Beaches still top drawcard

Gold Coast lifesavers on Surfers Paradise beach featured in a Tourism Australia campaign. Beaches are still the biggest drawcard for visitors to the city. Source: Supplied

THE Gold Coast beaches have lost none of their sparkle for visitors -- still topping the list of tourism drawcards for the city.

Tourists surveyed in the inaugural Gold Coast Visitor Profile and Satisfaction Report, commissioned by Gold Coast Tourism and the Gold Coast City Council, said the city's beaches were one of the main reasons for coming here and going to the beach was the top activity during their stay.

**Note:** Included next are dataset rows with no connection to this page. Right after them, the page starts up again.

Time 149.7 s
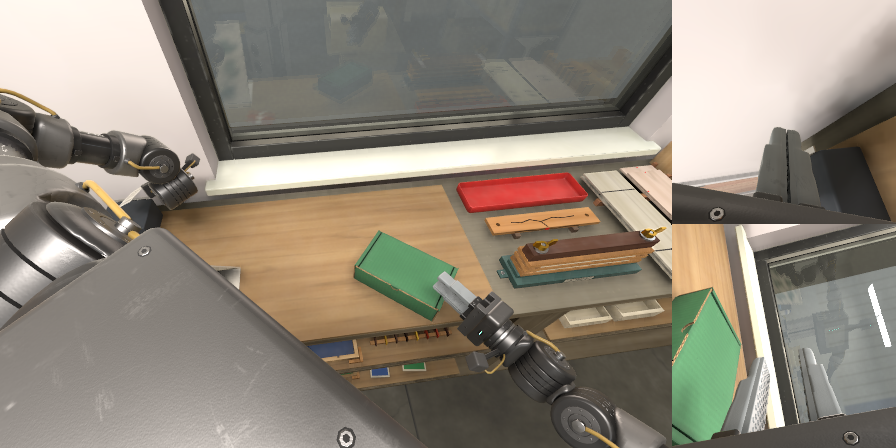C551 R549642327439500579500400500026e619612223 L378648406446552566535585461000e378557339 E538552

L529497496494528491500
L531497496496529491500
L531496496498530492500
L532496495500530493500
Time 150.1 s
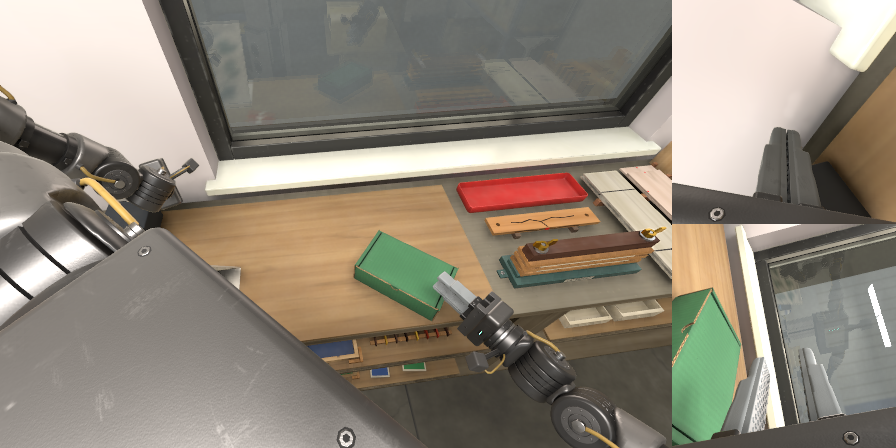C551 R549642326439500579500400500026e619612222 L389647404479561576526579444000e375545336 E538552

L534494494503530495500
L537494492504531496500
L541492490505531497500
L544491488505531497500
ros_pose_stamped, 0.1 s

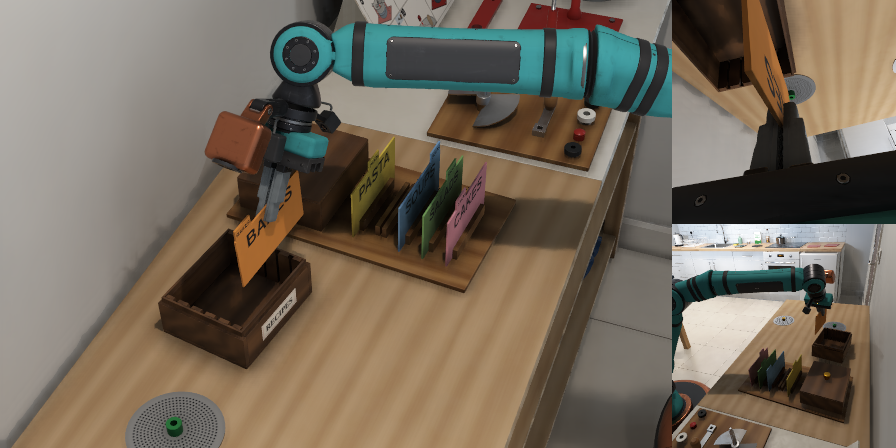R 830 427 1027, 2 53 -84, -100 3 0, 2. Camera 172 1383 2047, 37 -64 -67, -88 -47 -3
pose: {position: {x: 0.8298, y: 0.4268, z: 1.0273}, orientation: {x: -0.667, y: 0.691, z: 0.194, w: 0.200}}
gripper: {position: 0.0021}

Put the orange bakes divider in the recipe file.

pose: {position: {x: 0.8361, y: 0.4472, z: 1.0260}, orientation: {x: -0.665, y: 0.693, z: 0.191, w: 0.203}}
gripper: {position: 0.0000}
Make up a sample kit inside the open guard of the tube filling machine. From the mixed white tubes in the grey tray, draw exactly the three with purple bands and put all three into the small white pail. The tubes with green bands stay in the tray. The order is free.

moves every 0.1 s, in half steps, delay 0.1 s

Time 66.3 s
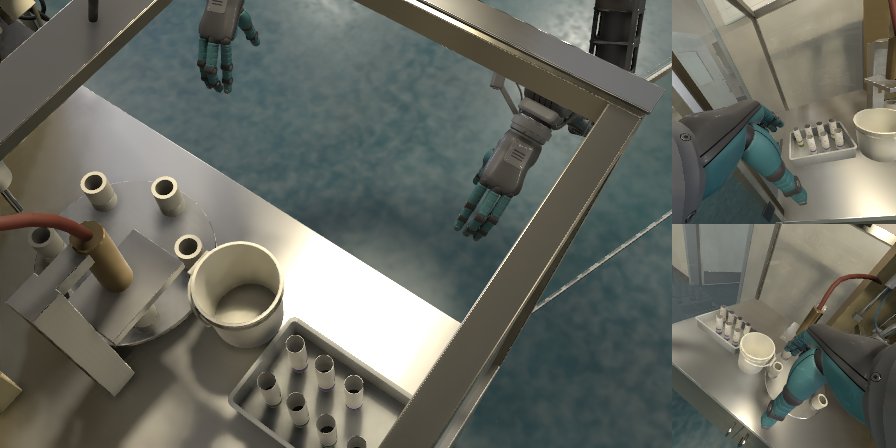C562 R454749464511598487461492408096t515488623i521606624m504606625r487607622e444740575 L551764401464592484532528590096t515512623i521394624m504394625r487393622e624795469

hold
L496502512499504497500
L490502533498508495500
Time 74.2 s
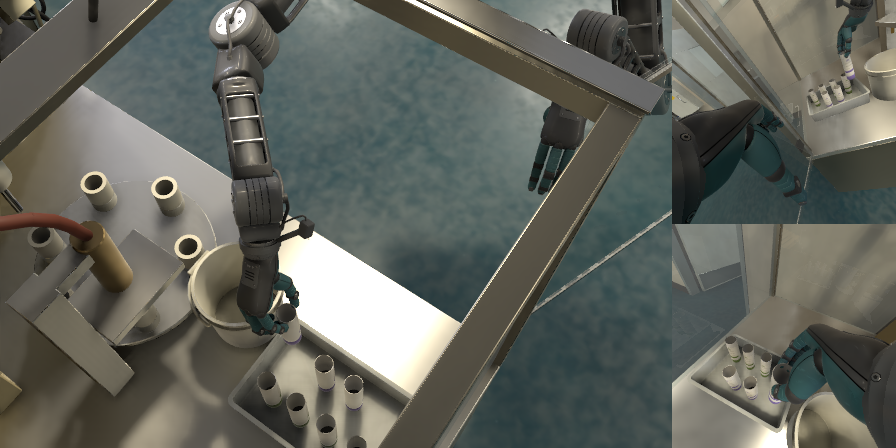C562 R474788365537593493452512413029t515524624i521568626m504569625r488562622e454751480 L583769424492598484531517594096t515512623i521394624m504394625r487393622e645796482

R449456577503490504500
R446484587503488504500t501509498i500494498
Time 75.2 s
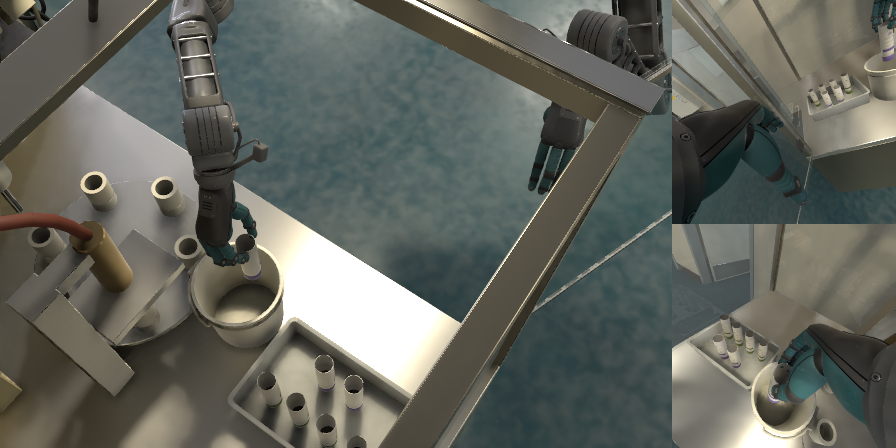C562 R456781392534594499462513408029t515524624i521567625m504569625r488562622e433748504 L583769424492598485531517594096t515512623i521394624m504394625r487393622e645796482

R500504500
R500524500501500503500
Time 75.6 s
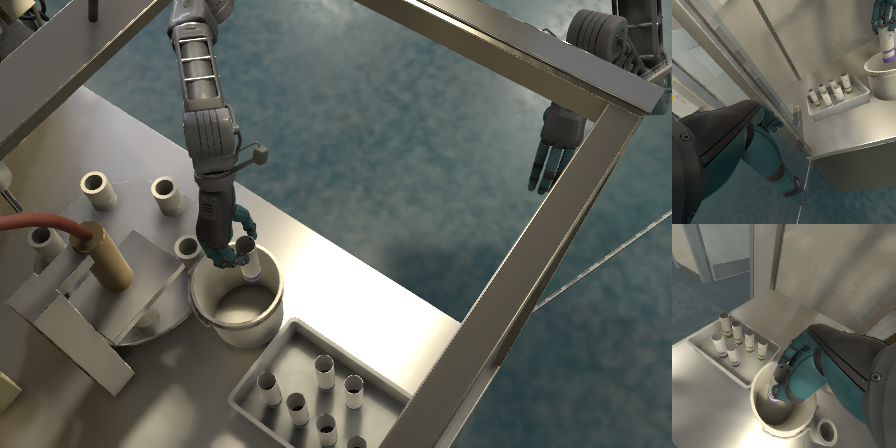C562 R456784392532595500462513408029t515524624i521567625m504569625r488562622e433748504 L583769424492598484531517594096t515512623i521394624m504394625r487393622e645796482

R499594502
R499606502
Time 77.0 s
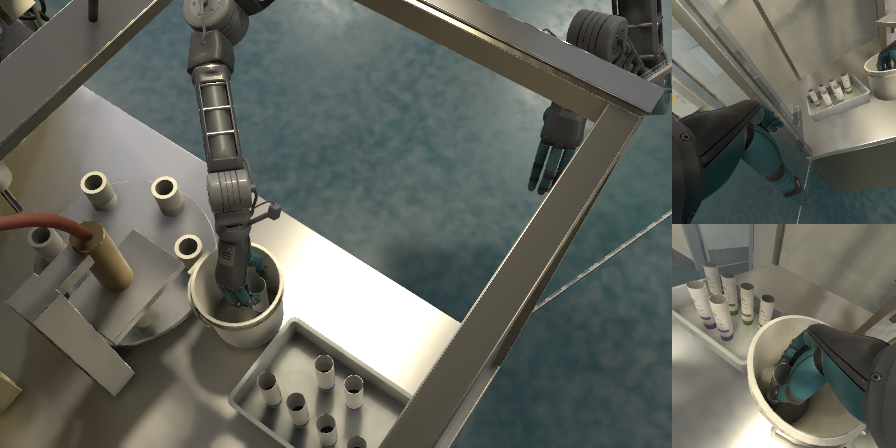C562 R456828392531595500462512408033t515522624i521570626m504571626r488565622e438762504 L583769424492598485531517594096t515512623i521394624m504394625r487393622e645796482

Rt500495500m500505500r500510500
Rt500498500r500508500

Surfers Paradise Beach was the most popular spot visited, followed by Pacific Fair, Burleigh Beach, Harbour Town Shopping Centre and Coolangatta Beach.

`Summers waiting for you on the Gold Coast campaign by Gold Coast Tourism Source: Supplied

The role of events in driving the city's tourism industry was also highlighted in the survey, with most saying that was why they came.

Jupiters Hotel and Casino boss Aaron Gomes said events played a crucial role in topping up the Gold Coast tourism industry's profits.

"Holiday bookings are made up to the last minute so they are difficult to plan around," he said.

"But when people come for events, they make the decision well in advance, so we are able to plan around it and avoid dropping rates."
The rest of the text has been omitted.